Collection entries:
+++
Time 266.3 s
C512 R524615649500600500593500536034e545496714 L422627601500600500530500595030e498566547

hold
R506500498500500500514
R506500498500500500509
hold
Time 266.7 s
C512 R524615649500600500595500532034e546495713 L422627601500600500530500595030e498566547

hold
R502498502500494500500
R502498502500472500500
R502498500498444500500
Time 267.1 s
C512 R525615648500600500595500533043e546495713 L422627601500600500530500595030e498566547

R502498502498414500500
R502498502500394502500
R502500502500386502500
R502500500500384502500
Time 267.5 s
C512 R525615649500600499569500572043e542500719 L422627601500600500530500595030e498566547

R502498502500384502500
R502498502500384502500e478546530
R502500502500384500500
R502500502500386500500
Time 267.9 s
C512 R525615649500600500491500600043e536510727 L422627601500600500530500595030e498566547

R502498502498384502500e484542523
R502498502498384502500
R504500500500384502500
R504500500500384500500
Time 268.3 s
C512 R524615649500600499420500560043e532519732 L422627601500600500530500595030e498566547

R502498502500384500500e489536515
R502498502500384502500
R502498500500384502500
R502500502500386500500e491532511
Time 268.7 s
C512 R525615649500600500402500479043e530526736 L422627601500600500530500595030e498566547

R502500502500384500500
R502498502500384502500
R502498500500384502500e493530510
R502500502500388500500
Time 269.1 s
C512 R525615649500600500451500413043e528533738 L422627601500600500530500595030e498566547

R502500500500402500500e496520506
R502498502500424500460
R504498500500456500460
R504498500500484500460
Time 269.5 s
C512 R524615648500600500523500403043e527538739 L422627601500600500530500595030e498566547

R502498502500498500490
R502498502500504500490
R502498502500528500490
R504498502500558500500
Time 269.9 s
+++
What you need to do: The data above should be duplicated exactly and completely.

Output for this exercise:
Time 266.3 s
C512 R524615649500600500593500536034e545496714 L422627601500600500530500595030e498566547

hold
R506500498500500500514
R506500498500500500509
hold
Time 266.7 s
C512 R524615649500600500595500532034e546495713 L422627601500600500530500595030e498566547

hold
R502498502500494500500
R502498502500472500500
R502498500498444500500
Time 267.1 s
C512 R525615648500600500595500533043e546495713 L422627601500600500530500595030e498566547

R502498502498414500500
R502498502500394502500
R502500502500386502500
R502500500500384502500
Time 267.5 s
C512 R525615649500600499569500572043e542500719 L422627601500600500530500595030e498566547

R502498502500384502500
R502498502500384502500e478546530
R502500502500384500500
R502500502500386500500
Time 267.9 s
C512 R525615649500600500491500600043e536510727 L422627601500600500530500595030e498566547

R502498502498384502500e484542523
R502498502498384502500
R504500500500384502500
R504500500500384500500
Time 268.3 s
C512 R524615649500600499420500560043e532519732 L422627601500600500530500595030e498566547

R502498502500384500500e489536515
R502498502500384502500
R502498500500384502500
R502500502500386500500e491532511
Time 268.7 s
C512 R525615649500600500402500479043e530526736 L422627601500600500530500595030e498566547

R502500502500384500500
R502498502500384502500
R502498500500384502500e493530510
R502500502500388500500
Time 269.1 s
C512 R525615649500600500451500413043e528533738 L422627601500600500530500595030e498566547

R502500500500402500500e496520506
R502498502500424500460
R504498500500456500460
R504498500500484500460
Time 269.5 s
C512 R524615648500600500523500403043e527538739 L422627601500600500530500595030e498566547

R502498502500498500490
R502498502500504500490
R502498502500528500490
R504498502500558500500
Time 269.9 s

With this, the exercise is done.